There are lots of recipes for pie- and without a good leavening agent this makes sense. Also, not only fruit but slices of pumpkin, lemons and other stuffs were put between the pastry layers as were various kinds of meats. I tried the sliced lemon pie and although it is very sugary I found it quite tart. The lemon gel under meringue is a huge improvement. I wonder how the pumpkin pie is since the pumpkin is not pureed but added to the crust in slices.

Those who talk about fat and sugar consumption now should read some of these recipes. Loaf cake starts: Rub 6 pounds of sugar (or fugar in the type set of the times), 2 pounds of lard, 3 pounds of butter, 12 pounds of flour, 18 eggs — well, you get the picture. Obviously this recipe is for loaf cakes for a large group.
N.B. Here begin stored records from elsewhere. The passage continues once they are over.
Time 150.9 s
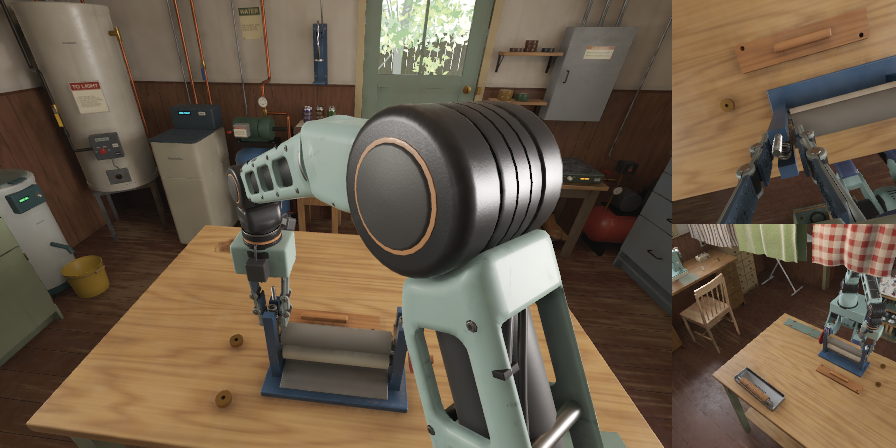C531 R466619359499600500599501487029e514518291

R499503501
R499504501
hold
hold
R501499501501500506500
One of the desserts we don’t see in the modern US is syllabub. This may have to do with the ingredients. One recipe begins: start with two parts cream to one part wine. Another begns: take a pint of cream and sweeten it to your palate. This dessert is usually drunk. I can only guess at the number of calories. I have had it in England, where it is still consumed as a dessert and it tasted like alcoholic whipped cream.

One element used to lighten some of the baked goods is egg whites, which have to beaten by hand. One recipe says beat for half an hour. If I had to spend this much time beating egg whites my family would never have cake.

More about baking

The replacement for the pearl ash (or pot ash) I discussed in my last post was something called salterus.
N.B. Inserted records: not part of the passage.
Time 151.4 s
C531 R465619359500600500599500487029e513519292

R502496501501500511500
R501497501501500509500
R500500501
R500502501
Salterus is bicarbonate of soda – yes, the stuff used for stomach acid or whitening teeth. We know it as baking soda and it is the leavening agent in soda bread.

This substance has been known for millenia. The Ancient Egyptians used it as a component of natron, the salt they employed to mummify bodies.

Umm, yummy. Using it for cooking seems more recent. (I read that the Native Americans used it but haven’t found additional documentation for this.) Anyway, baking soda works with something like buttermilk, which has a lot of lactic acid. In chemistry 101, we learn that the combination of an acid and a base yields carbon dioxide and that is what raises the bread.

Baking soda itself is pretty bitter. When I make soda bread I usually use baking powder as well. Pop quiz: what is baking powder? Well, it is baking soda combined with the powdered form of a weak acid but it also leaves less of a bitter aftertaste.

baking in the old days

Since I haven’t seen a workman for my kitchen for ten days (and counting) and I still am missing doors, knobs, and my new refrigerator, I am moving on in my blog.

I began to think about how cooks baked in the past. They had yeast but what leavener did they use for what we term quick breads.

There was no baking powder. They had yeast but that requires rising. Beer dregs can also be used – I;ve made beer bread but you would not want cookies made from beer.

So what did the cooks use? Pearlash. Wood ashes when soaked in water yield lye. Lye is used to make soap. Lye was also used to soak hominey and for other cooking purposes. Some where in 1780 some enterprising cook used it to make cookies and bread.

I’ve read, however, that it left a bitter alkaline taste in the mouth. The use of pearlash was short-lived. After 1840 a precursor of baking powder was produced.